We were a team of superheroes set in the universe of Marvel Comics. We called ourselves "Murphy's Law" after the axiom of "Whatever can go wrong, will." Seemed to fit us in many ways. In our eyes we were on par with the mighty Avengers. In reality, we were more like the Giffen/DeMatteis run on Justice League America.





Here is the roster as I remember it:

Real American: He was the requisite "strong guy." Super-strength and utter invulnerability. He was ultra-conservative, based I am told in part on the character of Golden Boy from the Wildcards series of novels. Funny thing about that? Armando played the character and he is far from a conservative. For him, it was just fun to play someone the total opposite of his real life personality.

Vixen: She was a cyborg from the future. I think. She didn't show up in too many of the comic book issues (meaning game sessions) that I appeared in, so I didn't really get to know the character that well. She was played by Dorkland (I think) and she married Real American.

Ace: She was a young, mutant girl. Her only real power was the ability to fly. Dorkland played her as well.

Anarchy: Played by Ahab Pope, this guy was a punk in a bowler hat. He could also summon and project illusions from his own mind that were worse than any acid trip could manage.

Cicero: He was a former mercenary turned cyborg who looked and talked exactly like the actor Michael Ironsides. Bernard played him and gave the character a great deal of depth and history, not to mention an extensive rogue's gallery...as we will soon see.

Chelnov: This guy was the brainchild of Dr. Rich. Chelnov was a Russian exposed to extreme radiation (perhaps at Chernobyl, I don't remember.) This gave him the ability to run at extreme speeds. He could also throw radioactive boomerangs. Personality-wise, Chelnov was probably the closest to his real-life counterpart of all of us. There was also a pinch of Guy Gardener tossed in there, too.
If I'm incorrect on any of this, I will no doubt get a pedantic response.

Grey Mist: That was me. It was a character I inherited from another player who had transferred off campus but I'd to think I made Grey Mist my own. The character was an outgrowth of the Suicide Squad comic book, a thief and assassin from the Kali Cult that Ravan belonged to in that series. I took him more in the direction of a Storm Shadow homage ninja.







Along with that I added a secret identity, that of a global financier modeled somewhat on Richard Gere circa Pretty Woman. That last bit may be due to the fact we played the game in Armando's dorm room most of the time. He had a poster for said movie up on his wall.
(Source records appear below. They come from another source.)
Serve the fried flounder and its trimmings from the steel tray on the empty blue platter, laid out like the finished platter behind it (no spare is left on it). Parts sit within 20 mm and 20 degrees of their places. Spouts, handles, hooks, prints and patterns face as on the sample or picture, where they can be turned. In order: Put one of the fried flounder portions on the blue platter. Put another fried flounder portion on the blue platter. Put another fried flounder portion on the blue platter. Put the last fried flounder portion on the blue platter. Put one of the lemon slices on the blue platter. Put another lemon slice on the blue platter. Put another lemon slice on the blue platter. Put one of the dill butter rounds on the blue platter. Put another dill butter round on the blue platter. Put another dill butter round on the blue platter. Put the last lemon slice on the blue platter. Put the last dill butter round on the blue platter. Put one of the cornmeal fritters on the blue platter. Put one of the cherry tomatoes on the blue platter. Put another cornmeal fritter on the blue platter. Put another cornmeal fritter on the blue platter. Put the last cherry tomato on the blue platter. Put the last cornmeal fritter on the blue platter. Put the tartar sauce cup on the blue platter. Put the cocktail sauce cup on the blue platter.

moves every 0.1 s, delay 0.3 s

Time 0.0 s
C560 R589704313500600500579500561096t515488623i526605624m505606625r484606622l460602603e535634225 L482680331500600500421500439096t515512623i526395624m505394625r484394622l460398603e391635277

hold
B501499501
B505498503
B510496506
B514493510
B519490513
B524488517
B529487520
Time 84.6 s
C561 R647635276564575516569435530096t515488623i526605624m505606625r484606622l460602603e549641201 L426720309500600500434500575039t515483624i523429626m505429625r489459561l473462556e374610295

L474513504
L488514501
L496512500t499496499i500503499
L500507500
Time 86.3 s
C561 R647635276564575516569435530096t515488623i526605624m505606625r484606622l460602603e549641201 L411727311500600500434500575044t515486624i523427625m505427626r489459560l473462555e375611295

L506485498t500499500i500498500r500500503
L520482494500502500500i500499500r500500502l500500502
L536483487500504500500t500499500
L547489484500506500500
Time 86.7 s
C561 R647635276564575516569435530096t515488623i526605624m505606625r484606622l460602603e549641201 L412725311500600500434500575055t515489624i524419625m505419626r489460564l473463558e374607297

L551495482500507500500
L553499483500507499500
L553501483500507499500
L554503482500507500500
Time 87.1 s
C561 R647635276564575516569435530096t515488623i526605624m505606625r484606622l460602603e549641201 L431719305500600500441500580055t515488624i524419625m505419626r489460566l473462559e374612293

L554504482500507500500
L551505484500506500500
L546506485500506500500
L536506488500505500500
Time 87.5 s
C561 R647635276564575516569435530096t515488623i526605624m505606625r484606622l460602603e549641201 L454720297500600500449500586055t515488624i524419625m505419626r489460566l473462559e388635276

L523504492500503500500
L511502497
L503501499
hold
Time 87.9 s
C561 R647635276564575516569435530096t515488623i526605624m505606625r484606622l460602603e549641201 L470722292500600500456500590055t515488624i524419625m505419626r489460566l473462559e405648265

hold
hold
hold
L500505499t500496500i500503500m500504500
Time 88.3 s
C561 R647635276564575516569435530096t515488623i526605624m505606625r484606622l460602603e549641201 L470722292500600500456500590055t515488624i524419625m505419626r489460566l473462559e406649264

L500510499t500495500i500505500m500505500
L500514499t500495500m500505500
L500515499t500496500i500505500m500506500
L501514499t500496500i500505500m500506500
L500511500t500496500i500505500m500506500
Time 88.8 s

As you might expect, our team of superheroes had many landscape-leveling fights with bad guys. These included a terrorist group known as Jihad (another spinoff from Suicide Squad) and our arch-nemesis, an omni-powerful plant being known as The Kale Man. Yeah he doesn't sound very threatening, but when Bernard rolled him up as one of Cicero's rogues gallery, the dice had other ideas. It sucked.

So did the ninja eggplant. But I digress...

Yes, there were many battles. But amid the mound of empty Coke cans and the swearing at my bad dice rolls, a few pretty incredible things happened.

We created characters with fully-formed personalities and breathed real life into them. They became extensions of ourselves, even if they were our diametric opposites as in the case of Real American. We became attached to them. I remember Armando being incensed when Bernard allowed his character Cicero to die so that he might play a new (and far less appeal IMHO) character. We felt as if we'd lost a friend.

Our adventures were legendary, even if only in our own minds. We still refer to happenings in those games as if they were real events we were a part of. In an existential sense, they were real.

More than anything, lifelong friendships were formed. Not bad for a game with dice.